A typical assessment of cutaneous allodynia includes intensive quantitative sensory testing using specialized equipment to measure a patient's pain thresholds to thermal and mechanical stimulation of the skin during a migraine-free period and again during a migraine attack. Patient-reported symptoms of cutaneous sensitivity (SCS) may represent less intensive, but useful, surrogates of cutaneous allodynia. It is not currently known whether patient-reported symptoms of cutaneous sensitivity respond to effective therapy, like other associated symptoms, nor if their presence predicts response to acute migraine therapy. We examined these questions as part of the rizatriptan Treat A Migraine Early (TAME) studies, in which patients were instructed to treat a migraine attack within 1 h of onset, while the pain was still mild (5). The results of both studies are presented separately; data were not pooled for these analyses.
Methods
The rizatriptan TAME (Treat A Migraine Early) studies (Protocols 065 and 066) were multicentre, randomized, double-blind studies in which migraineurs were instructed to treat their headache with rizatriptan 10 mg or placebo within 1 h of headache onset, while pain was mild. Study design details have been published (3) and will be summarized here. The studies tested the hypotheses that rizatriptan was superior to placebo, as measured by the proportion of patients with freedom from pain at 2 h after treatment and the proportion of patients with 24-h sustained freedom from pain.

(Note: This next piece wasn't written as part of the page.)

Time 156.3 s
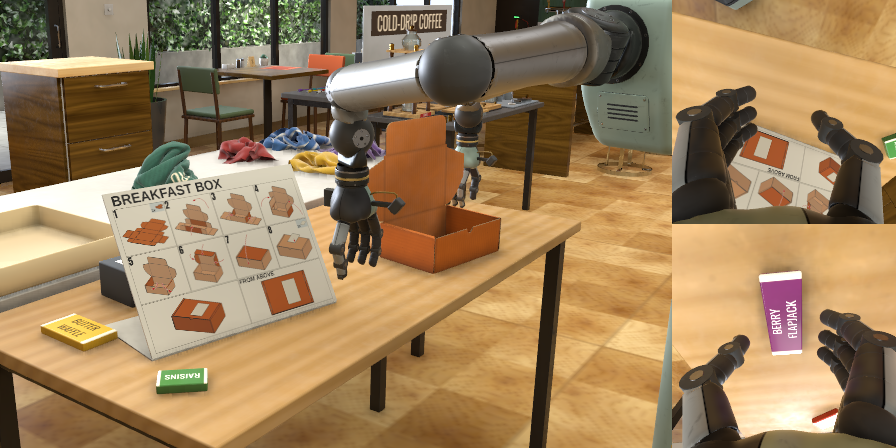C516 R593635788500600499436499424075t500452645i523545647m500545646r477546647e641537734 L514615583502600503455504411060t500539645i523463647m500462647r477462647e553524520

Patients were 18 years of age or older with at least a 6-month history of migraine with or without aura by International Headache Society criteria and with a history of attacks that were typically mild at onset. The primary endpoint was 2-h freedom from pain. A single dose of study medication was used to treat the headache. Rescue medication was permitted 2 h after study medication for non-responsive or recurrent headache. Patients who participated in TAME 1 were not eligible to participate in TAME 2.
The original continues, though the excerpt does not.